Signs of movement have since been palpable. At the end of last week, Costa Rica and the Cayman Islands joined the list of a dozen countries that have agreed to hand data on offshore bank accounts to US tax authorities; Switzerland, the largest haven on the planet and home to over US$2 trillion in foreign assets, also agreed to a disclosure plan with Washington a few months ago. British overseas territories, also huge players in the offshore business, have signed up to a new code of principles.

However, in the minds of many who follow the abstruse debate over international tax policy, these proclamations are situated at the bottom of a cliff-face. As The Economist warned after the G8’s resolutions, “it remains to be seen... whether any of this makes a meaningful difference to the amount of tax paid by companies. Cross-border corporate taxation is fiendishly complex, the lobbying around it furious.”

A sense of the immensity of the job and the futility of many tax-clawing campaigns is gleaned from the industry’s own whistleblowers. Whereas state intelligence has been outflanked by Edward Snowden or Chelsea Manning, global banking has endured its own inside nemeses — a little more ethically dubious, and not nearly so famous, but with revelations that have already initiated major scandals.

Hervé Falciani, a native of Monaco, is reportedly watched over by three French bodyguards after the government in Paris agreed to provide for his safety. Falciani, it is safe to say, has some wrathful enemies, above all in Switzerland. First and foremost, there is the HSBC bank and its Geneva office, which he left in 2008 armed with the names and details of some 130,000 account-holders. Although his critics claim he is out for the cash (“Always he is asking. He is not Robin Hood,” said a former colleague of his quoted by the New York Times), the evidence he provided has led to the defenestration of the bank’s top executives once the US Senate accused them of laundering over one billion dollars in Mexican drug money. Likewise, his files have enabled Spanish authorities to identify over 600 tax evaders. It is also his data that led to the composition of one of Greece’s most incendiary documents: the “Lagarde list,” with the names of 2,000 leading Greeks with undeclared Swiss assets.

This, says Falciani, is just the beginning. And it is apparent from recent exchanges with the media that his accusations penetrate far deeper than the dislike for corporate tax avoidance and individual tax evasion espoused by Cameron and his dining colleagues. For Falciani, as for his predecessor in Swiss whistle-blowing, Rudolf Elmer, there is something far more systemically malign in the way banks and brokers enable money to find a safe house. “Banks such as HSBC have created a system for making themselves rich at the expense of society, by assisting tax evasion and money-laundering,” Falciani recently told Der Spiegel.
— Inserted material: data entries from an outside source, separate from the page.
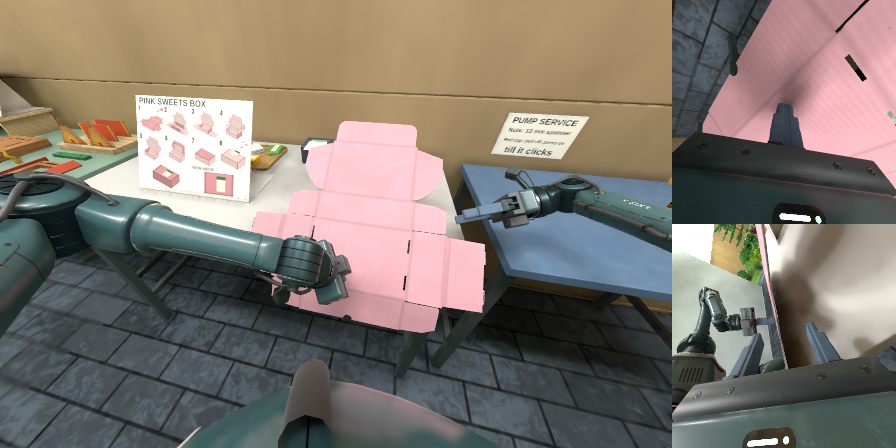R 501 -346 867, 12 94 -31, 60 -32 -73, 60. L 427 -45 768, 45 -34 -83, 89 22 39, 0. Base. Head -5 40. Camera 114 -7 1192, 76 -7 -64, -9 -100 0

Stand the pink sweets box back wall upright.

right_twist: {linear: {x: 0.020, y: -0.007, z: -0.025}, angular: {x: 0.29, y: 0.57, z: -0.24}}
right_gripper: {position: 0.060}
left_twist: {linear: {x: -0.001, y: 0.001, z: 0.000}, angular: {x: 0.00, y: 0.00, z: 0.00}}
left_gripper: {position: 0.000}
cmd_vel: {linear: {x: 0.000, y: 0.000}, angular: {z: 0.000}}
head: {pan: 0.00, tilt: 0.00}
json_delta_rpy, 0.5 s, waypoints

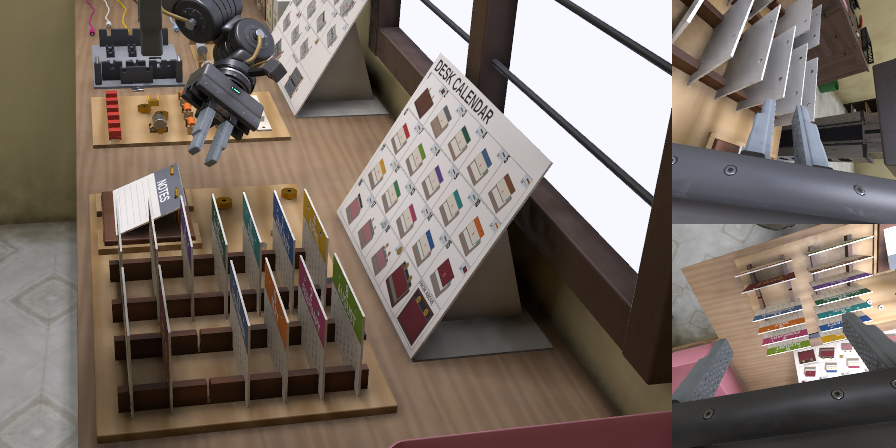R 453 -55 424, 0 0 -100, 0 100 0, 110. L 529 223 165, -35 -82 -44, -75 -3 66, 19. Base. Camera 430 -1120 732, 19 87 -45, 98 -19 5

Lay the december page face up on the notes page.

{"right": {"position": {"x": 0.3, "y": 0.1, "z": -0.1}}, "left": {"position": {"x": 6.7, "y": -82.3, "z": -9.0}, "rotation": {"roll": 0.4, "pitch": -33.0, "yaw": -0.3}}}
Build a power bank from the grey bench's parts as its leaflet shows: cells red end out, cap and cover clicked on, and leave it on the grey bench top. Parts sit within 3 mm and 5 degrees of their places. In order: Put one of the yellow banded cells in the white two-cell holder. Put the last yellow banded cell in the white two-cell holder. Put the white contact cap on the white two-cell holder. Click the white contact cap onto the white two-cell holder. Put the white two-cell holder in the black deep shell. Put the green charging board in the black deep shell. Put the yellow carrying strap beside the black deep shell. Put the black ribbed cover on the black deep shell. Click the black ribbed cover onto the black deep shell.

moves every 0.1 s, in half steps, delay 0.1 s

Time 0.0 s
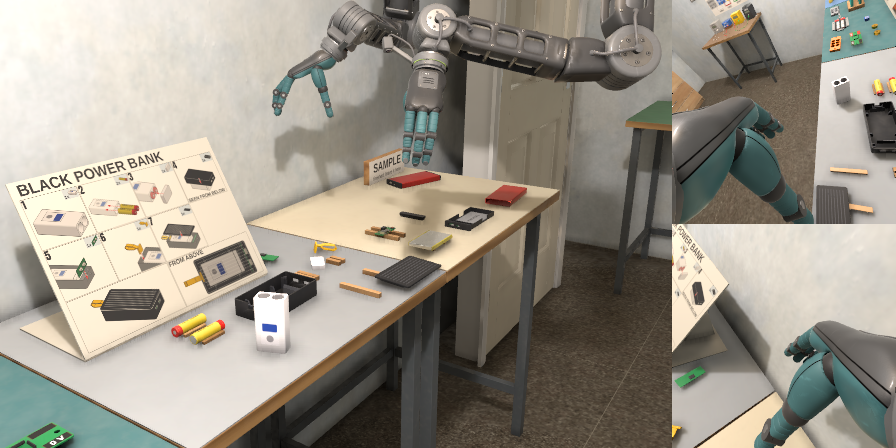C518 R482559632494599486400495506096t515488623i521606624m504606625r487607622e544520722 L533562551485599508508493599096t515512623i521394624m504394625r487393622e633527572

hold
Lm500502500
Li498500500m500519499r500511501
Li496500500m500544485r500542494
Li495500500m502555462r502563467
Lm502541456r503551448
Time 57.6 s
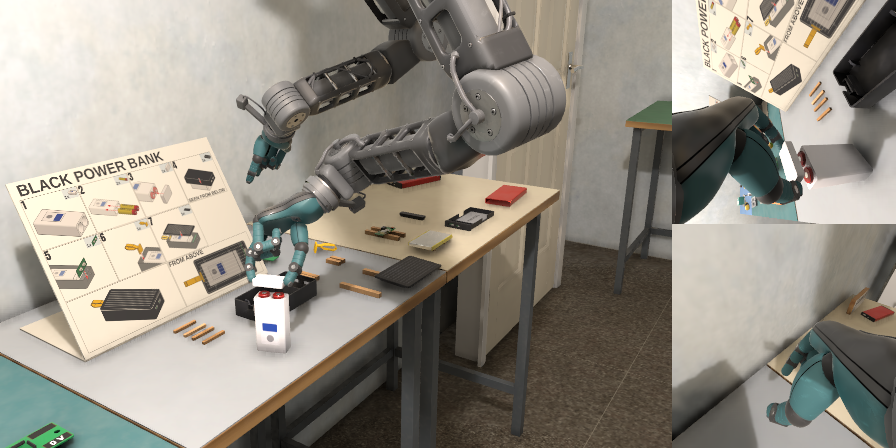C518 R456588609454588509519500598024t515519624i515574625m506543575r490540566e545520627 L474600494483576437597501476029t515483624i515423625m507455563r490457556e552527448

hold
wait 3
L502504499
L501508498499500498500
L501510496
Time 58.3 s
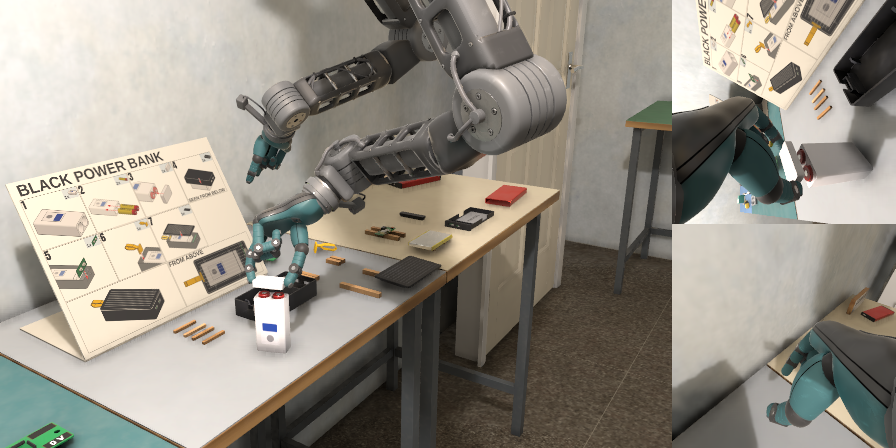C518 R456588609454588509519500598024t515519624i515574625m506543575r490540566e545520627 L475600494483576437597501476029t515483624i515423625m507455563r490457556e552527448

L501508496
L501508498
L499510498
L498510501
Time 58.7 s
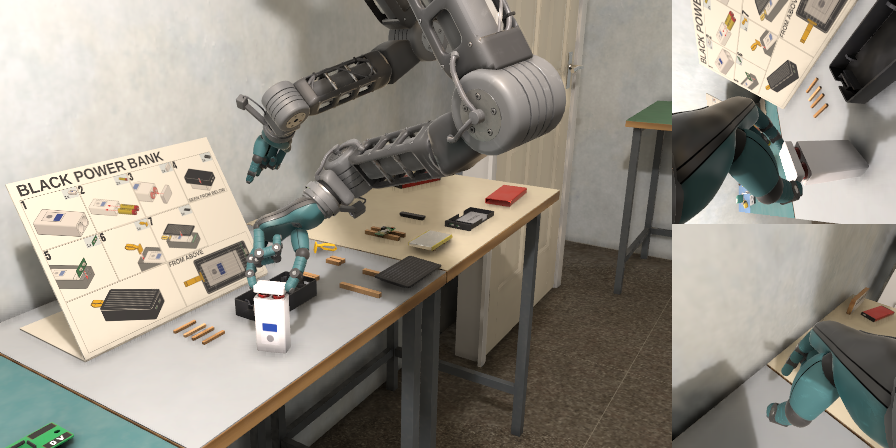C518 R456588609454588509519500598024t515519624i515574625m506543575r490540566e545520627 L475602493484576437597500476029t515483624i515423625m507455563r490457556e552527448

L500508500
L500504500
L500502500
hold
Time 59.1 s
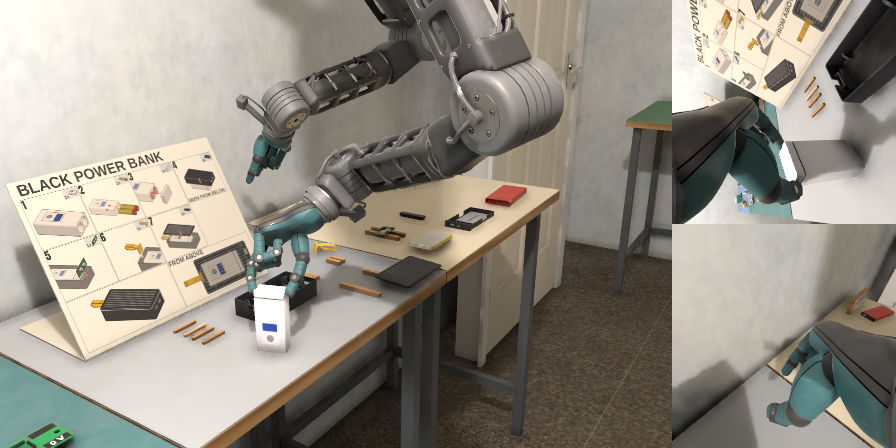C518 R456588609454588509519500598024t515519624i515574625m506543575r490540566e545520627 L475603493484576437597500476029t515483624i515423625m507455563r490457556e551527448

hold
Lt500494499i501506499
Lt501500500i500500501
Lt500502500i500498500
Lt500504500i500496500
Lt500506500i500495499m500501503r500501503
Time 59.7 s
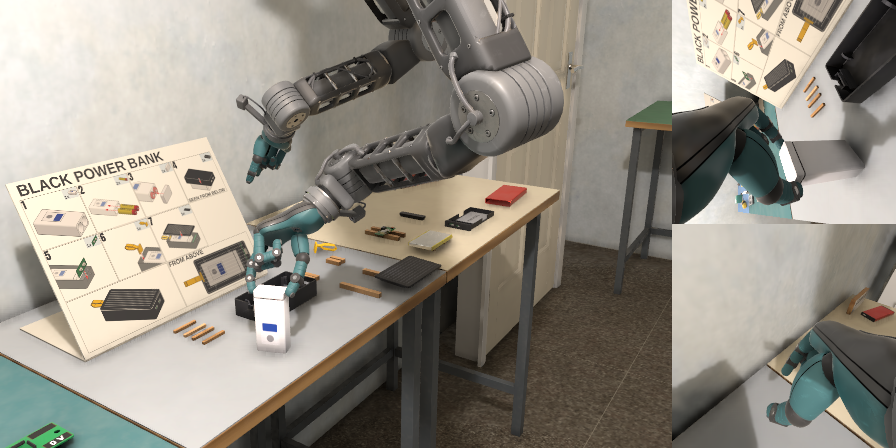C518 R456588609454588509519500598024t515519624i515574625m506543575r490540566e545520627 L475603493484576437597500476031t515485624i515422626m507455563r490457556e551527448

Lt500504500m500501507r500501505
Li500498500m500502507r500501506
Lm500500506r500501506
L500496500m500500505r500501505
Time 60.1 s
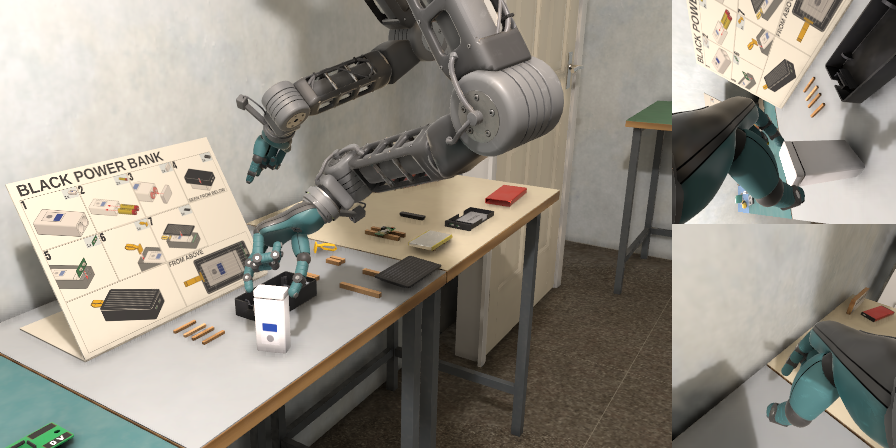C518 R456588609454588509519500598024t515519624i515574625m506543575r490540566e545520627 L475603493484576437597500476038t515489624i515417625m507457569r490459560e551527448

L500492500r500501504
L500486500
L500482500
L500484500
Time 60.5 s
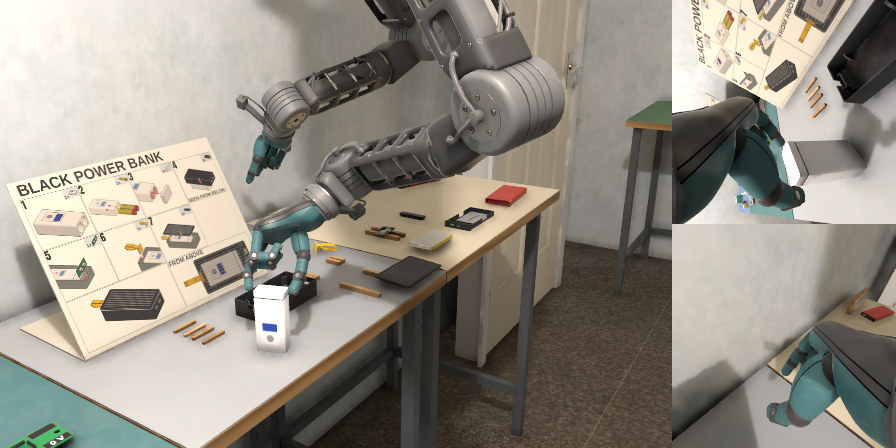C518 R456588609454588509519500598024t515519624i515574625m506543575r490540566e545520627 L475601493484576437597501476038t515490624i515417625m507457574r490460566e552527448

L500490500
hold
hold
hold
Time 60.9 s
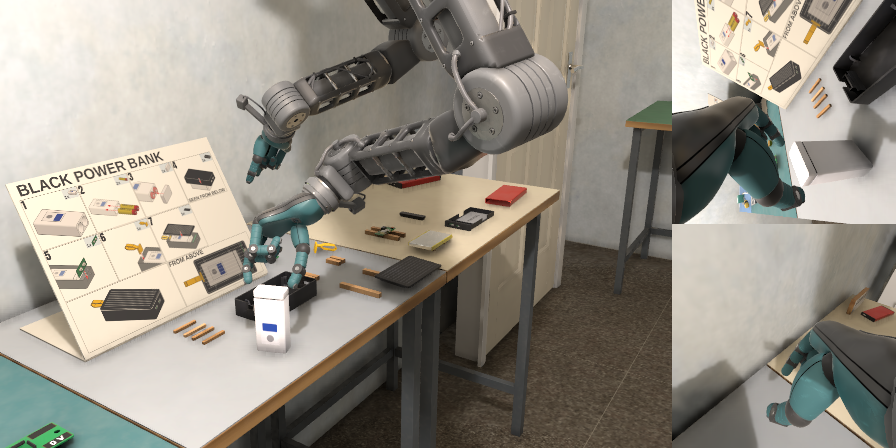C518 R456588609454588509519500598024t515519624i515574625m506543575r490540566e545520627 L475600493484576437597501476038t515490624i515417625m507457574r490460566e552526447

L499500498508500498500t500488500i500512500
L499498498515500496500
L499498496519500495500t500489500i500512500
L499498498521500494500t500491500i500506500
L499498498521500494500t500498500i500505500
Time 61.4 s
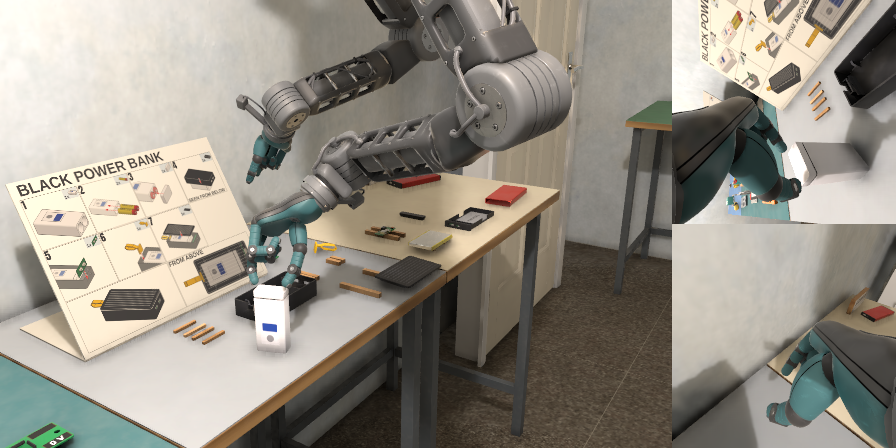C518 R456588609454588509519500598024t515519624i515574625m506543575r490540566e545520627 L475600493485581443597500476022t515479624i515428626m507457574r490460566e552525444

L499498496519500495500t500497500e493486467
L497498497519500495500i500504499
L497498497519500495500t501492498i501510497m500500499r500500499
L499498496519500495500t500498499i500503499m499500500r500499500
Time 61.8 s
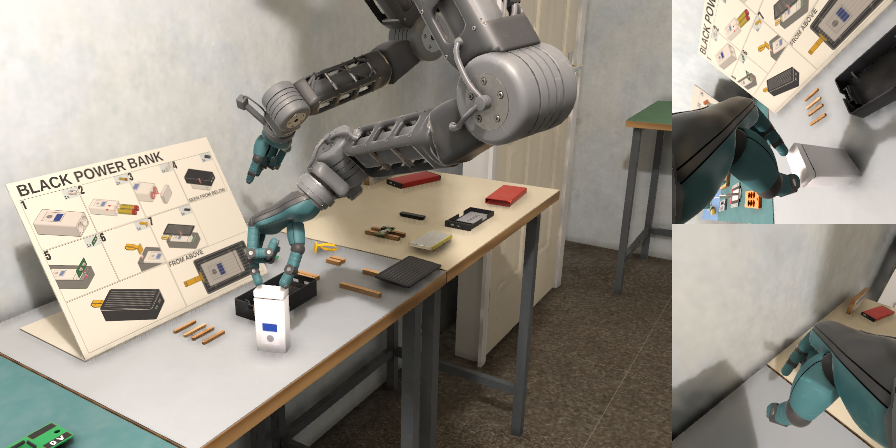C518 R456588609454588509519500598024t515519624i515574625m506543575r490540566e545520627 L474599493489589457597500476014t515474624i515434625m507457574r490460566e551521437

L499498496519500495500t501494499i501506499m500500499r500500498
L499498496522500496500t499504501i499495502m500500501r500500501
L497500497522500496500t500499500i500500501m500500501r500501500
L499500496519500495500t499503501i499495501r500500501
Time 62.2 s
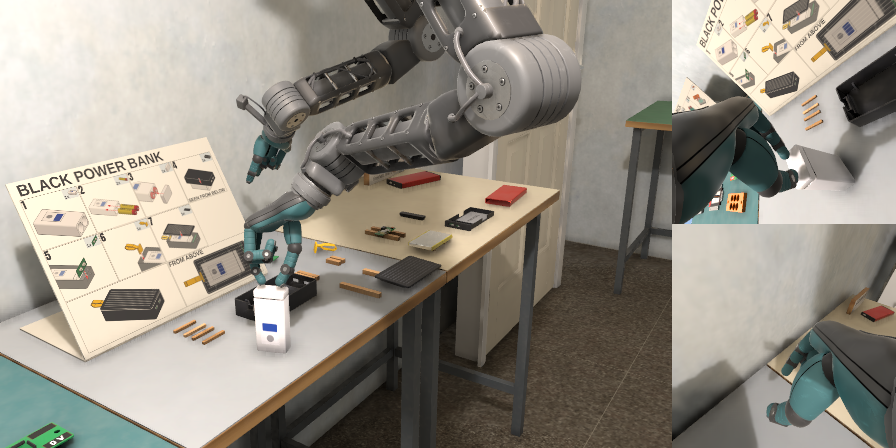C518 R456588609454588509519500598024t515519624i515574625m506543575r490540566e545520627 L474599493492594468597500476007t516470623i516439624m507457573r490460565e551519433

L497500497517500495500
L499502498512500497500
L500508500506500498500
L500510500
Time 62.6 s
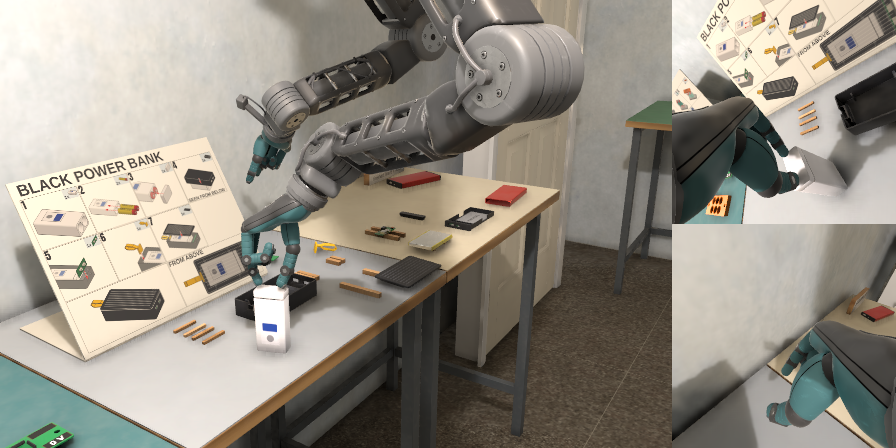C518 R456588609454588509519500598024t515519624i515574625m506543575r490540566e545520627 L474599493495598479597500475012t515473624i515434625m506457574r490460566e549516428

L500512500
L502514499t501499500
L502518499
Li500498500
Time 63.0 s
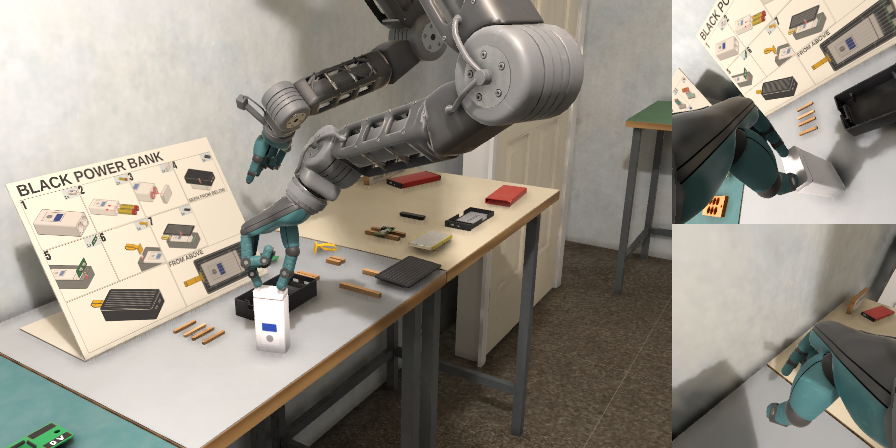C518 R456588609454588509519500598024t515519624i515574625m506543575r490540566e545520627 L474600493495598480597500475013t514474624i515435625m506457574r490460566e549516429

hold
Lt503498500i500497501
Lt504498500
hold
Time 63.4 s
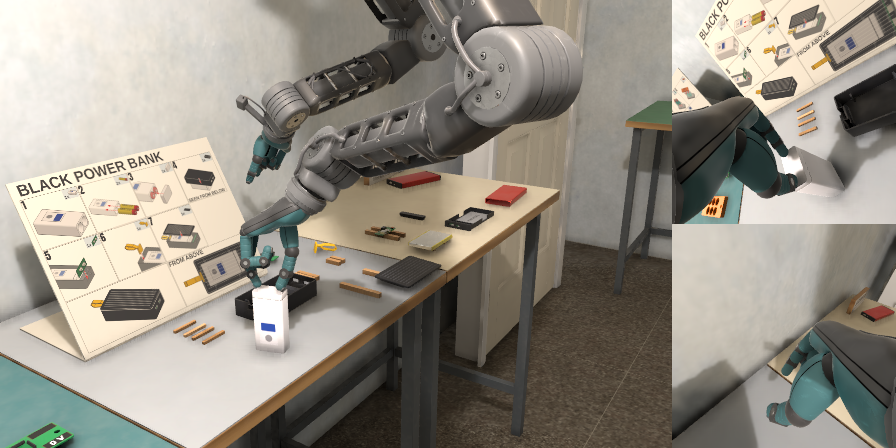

In the eyes of these accusers, banks do not just go out of their way to park wealth. They are also none too keen on knowing about the difference between unpaid tax and criminal income; according to the United Nations, tax evasion hovers at around 60 percent of a total global illicit income per year of US$2.1 trillion.

Possibly we have always known these facts; never has a Swiss bank account been known for anything but its secrecy. But so long as states stay hungry for cash, the pursuit of haven will have to be undertaken, at least in lip service.